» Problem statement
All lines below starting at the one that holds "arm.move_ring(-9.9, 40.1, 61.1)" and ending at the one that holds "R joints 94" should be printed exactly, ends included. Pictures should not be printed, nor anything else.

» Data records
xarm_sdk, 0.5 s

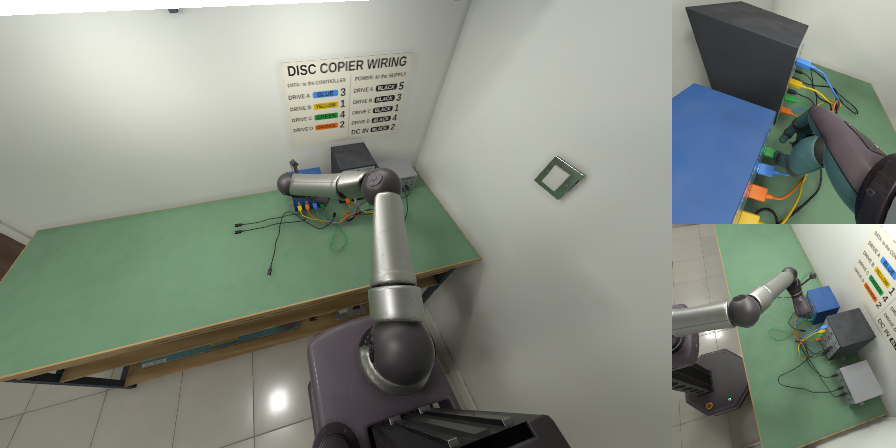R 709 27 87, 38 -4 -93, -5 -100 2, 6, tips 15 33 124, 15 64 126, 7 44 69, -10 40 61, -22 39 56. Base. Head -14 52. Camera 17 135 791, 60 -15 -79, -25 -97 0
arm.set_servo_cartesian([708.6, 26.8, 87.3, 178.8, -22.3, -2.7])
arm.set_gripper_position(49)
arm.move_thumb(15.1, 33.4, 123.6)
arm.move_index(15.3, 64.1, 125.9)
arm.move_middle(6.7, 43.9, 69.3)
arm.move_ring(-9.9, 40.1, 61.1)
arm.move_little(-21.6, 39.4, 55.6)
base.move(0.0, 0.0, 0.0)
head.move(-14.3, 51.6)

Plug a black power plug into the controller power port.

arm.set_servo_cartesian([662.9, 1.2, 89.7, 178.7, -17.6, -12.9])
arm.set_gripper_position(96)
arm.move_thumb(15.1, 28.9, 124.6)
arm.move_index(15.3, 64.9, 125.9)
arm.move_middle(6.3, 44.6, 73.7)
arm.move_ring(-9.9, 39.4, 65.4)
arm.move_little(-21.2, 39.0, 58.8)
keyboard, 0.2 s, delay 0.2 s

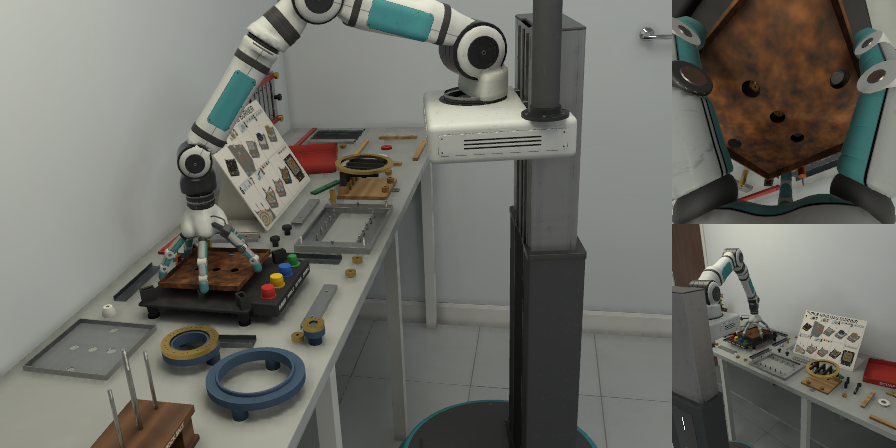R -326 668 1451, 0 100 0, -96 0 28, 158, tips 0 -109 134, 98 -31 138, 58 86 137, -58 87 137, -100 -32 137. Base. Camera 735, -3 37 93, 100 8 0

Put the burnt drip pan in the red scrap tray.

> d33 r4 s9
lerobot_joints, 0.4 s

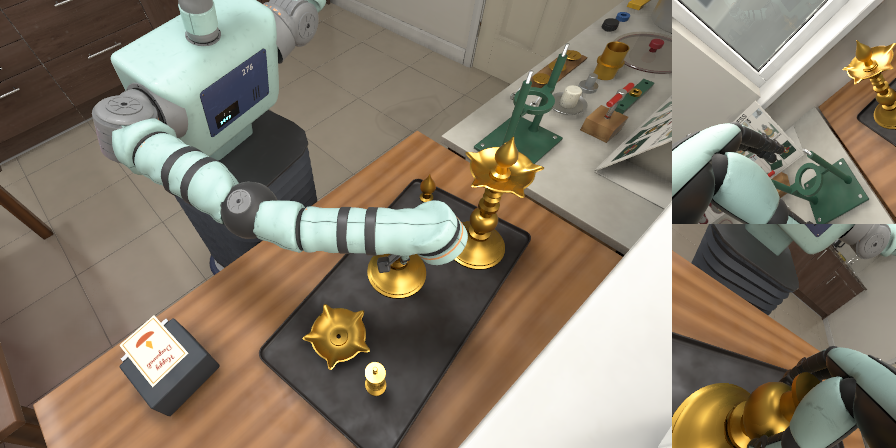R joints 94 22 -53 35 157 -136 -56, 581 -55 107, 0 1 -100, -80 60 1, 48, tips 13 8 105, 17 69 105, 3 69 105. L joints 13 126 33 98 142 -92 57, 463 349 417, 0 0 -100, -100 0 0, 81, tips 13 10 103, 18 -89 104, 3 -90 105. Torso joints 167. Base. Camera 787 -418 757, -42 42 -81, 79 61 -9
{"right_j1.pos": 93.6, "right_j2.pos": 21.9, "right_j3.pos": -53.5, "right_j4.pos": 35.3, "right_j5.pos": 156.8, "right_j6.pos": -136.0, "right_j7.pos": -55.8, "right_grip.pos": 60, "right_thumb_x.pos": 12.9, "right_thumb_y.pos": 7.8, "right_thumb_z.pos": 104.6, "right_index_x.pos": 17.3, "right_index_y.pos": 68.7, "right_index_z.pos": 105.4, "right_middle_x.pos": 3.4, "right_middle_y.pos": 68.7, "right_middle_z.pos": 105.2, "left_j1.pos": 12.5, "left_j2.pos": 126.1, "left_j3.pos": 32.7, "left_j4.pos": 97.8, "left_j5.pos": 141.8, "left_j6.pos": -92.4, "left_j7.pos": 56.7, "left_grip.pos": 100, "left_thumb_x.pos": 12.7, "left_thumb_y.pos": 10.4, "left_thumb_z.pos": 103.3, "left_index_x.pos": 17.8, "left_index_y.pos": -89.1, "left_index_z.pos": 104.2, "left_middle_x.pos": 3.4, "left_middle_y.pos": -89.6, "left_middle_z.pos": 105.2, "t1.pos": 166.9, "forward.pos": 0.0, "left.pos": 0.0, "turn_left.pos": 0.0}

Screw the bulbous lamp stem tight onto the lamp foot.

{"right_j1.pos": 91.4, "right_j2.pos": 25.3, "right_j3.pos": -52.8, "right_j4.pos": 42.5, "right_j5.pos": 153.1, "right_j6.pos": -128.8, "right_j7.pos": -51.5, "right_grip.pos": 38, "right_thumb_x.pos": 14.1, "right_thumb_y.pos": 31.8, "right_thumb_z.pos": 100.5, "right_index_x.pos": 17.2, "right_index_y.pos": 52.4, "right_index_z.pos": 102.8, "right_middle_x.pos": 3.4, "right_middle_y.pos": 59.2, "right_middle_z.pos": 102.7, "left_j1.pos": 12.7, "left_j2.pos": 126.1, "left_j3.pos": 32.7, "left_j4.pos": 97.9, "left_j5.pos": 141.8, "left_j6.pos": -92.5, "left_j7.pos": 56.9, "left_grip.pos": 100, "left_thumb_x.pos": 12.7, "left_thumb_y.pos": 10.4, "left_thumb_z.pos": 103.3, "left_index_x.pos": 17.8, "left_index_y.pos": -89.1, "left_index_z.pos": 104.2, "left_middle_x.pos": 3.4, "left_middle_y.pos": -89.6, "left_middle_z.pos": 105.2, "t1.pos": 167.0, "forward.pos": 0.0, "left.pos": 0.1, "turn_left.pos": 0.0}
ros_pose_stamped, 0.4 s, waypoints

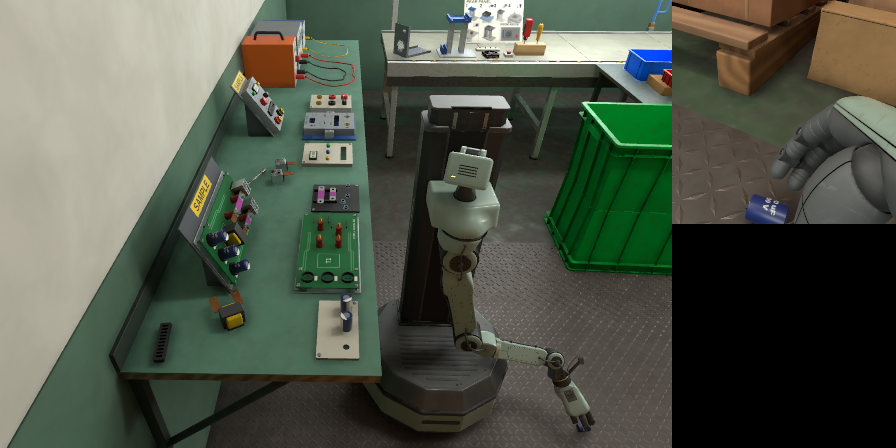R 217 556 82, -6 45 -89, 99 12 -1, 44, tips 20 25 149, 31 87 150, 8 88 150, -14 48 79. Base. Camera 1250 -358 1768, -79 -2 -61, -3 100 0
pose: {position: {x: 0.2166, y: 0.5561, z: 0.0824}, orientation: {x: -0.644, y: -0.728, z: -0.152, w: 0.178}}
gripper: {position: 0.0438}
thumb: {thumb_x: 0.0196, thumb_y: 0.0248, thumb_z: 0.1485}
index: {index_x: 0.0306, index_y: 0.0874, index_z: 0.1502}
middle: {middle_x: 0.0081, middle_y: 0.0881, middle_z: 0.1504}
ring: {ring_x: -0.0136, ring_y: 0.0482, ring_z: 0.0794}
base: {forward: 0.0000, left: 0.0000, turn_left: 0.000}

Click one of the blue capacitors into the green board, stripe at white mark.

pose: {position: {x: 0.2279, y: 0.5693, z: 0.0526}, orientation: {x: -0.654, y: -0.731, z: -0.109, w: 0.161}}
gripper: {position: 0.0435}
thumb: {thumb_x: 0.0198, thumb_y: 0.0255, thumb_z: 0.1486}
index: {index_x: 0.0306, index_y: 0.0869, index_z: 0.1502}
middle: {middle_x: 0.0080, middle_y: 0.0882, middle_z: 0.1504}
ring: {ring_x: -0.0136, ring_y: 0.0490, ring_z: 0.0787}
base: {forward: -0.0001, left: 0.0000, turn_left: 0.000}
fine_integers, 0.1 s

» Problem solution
arm.move_ring(-9.9, 40.1, 61.1)
arm.move_little(-21.6, 39.4, 55.6)
base.move(0.0, 0.0, 0.0)
head.move(-14.3, 51.6)

Plug a black power plug into the controller power port.

arm.set_servo_cartesian([662.9, 1.2, 89.7, 178.7, -17.6, -12.9])
arm.set_gripper_position(96)
arm.move_thumb(15.1, 28.9, 124.6)
arm.move_index(15.3, 64.9, 125.9)
arm.move_middle(6.3, 44.6, 73.7)
arm.move_ring(-9.9, 39.4, 65.4)
arm.move_little(-21.2, 39.0, 58.8)
keyboard, 0.2 s, delay 0.2 s

R -326 668 1451, 0 100 0, -96 0 28, 158, tips 0 -109 134, 98 -31 138, 58 86 137, -58 87 137, -100 -32 137. Base. Camera 735, -3 37 93, 100 8 0

Put the burnt drip pan in the red scrap tray.

> d33 r4 s9
lerobot_joints, 0.4 s

R joints 94 22 -53 35 157 -136 -56, 581 -55 107, 0 1 -100, -80 60 1, 48, tips 13 8 105, 17 69 105, 3 69 105. L joints 13 126 33 98 142 -92 57, 463 349 417, 0 0 -100, -100 0 0, 81, tips 13 10 103, 18 -89 104, 3 -90 105. Torso joints 167. Base. Camera 787 -418 757, -42 42 -81, 79 61 -9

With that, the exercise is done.